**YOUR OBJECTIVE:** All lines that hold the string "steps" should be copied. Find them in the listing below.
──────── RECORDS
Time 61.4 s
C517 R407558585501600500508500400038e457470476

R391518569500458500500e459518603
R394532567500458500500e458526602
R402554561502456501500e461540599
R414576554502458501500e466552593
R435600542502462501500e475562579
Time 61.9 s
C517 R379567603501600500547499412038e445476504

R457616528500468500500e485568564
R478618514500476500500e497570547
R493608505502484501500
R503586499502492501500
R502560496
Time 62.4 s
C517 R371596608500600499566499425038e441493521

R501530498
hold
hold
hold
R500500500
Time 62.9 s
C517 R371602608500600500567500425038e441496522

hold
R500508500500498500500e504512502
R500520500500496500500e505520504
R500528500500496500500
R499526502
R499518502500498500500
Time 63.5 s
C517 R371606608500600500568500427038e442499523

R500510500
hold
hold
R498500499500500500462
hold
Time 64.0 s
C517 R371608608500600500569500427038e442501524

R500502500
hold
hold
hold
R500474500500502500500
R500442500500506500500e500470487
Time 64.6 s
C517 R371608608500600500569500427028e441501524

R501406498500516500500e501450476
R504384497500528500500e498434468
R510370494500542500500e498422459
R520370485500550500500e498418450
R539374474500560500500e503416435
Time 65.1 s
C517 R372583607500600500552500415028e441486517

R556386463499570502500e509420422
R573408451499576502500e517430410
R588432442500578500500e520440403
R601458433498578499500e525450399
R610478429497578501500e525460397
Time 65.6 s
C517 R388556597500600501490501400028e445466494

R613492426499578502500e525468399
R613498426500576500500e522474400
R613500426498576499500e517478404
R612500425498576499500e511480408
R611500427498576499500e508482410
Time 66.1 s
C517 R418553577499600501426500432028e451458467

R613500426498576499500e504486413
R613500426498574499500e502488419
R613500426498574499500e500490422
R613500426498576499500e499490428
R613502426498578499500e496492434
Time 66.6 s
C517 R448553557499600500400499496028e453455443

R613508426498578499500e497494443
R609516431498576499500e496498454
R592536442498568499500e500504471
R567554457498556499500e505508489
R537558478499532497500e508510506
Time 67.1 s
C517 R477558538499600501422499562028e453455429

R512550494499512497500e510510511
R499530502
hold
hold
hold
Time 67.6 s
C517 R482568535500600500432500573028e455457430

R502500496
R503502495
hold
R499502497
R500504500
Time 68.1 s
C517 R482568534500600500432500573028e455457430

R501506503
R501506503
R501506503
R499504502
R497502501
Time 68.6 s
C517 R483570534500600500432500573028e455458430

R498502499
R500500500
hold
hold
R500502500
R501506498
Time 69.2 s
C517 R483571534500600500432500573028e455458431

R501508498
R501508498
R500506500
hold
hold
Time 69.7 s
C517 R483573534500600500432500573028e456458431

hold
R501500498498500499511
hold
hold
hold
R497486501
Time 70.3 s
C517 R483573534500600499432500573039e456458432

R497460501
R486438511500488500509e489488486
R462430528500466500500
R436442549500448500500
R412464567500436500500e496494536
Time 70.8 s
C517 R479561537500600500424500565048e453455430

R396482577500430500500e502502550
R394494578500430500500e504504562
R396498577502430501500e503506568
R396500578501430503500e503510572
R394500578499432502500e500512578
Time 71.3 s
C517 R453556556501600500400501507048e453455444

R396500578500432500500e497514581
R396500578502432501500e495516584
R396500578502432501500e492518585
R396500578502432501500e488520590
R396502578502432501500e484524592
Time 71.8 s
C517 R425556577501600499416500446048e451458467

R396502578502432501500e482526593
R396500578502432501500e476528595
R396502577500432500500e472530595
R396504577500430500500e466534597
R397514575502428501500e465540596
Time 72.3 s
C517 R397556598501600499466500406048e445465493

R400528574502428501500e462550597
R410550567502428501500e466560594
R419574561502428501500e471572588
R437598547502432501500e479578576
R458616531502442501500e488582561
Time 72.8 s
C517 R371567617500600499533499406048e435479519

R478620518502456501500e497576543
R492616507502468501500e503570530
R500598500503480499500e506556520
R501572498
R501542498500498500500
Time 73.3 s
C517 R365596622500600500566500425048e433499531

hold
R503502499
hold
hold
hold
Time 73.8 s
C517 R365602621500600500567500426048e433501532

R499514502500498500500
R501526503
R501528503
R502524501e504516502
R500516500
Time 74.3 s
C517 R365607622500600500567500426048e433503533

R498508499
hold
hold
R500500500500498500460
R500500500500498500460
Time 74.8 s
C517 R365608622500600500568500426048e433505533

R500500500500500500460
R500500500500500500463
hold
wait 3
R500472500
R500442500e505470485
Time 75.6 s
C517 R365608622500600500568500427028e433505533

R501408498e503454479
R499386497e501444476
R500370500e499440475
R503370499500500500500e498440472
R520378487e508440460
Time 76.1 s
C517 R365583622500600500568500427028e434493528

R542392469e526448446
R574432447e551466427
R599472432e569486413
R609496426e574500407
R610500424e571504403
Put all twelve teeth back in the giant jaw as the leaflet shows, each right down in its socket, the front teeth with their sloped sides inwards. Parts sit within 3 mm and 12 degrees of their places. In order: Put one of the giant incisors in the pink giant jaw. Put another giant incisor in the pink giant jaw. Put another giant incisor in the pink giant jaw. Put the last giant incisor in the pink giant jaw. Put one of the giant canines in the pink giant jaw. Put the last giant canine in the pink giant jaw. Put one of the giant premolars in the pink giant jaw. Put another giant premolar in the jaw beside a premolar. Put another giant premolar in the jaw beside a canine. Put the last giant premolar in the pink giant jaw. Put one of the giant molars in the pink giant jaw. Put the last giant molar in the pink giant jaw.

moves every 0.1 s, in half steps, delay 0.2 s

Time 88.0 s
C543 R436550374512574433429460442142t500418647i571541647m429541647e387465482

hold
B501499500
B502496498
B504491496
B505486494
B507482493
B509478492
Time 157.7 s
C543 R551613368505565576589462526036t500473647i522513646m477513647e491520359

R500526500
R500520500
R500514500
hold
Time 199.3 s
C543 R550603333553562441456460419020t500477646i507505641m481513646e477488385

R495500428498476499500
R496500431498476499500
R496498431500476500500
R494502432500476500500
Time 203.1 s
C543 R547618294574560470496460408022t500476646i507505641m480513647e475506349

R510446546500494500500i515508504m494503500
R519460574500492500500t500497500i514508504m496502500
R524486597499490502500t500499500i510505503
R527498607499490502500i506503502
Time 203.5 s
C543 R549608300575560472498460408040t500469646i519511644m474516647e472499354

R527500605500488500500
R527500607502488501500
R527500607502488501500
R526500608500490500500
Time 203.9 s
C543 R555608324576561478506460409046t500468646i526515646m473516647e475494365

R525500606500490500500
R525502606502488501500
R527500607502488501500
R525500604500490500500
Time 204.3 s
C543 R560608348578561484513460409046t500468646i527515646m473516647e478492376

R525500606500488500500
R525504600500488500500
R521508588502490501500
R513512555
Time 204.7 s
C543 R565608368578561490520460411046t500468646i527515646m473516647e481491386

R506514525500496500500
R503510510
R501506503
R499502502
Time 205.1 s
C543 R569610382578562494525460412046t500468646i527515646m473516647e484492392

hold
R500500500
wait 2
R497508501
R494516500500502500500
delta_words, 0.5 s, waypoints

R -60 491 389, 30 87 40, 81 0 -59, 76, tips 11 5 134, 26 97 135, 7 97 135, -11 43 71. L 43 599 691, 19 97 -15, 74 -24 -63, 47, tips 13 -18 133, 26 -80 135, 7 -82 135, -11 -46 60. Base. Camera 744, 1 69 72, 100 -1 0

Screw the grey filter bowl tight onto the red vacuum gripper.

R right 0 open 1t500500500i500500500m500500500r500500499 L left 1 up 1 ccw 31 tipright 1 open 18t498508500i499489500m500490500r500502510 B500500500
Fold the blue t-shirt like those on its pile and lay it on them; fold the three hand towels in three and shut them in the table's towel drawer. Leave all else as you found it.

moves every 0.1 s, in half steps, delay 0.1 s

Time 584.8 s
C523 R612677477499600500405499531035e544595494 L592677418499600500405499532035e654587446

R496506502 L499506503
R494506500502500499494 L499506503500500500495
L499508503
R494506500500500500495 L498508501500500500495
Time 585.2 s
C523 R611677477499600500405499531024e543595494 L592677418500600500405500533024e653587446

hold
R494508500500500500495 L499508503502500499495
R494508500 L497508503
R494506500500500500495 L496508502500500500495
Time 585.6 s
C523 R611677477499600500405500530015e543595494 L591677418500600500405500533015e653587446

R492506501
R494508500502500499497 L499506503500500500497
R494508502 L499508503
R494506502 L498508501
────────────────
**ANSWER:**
moves every 0.1 s, in half steps, delay 0.2 s
moves every 0.1 s, in half steps, delay 0.1 s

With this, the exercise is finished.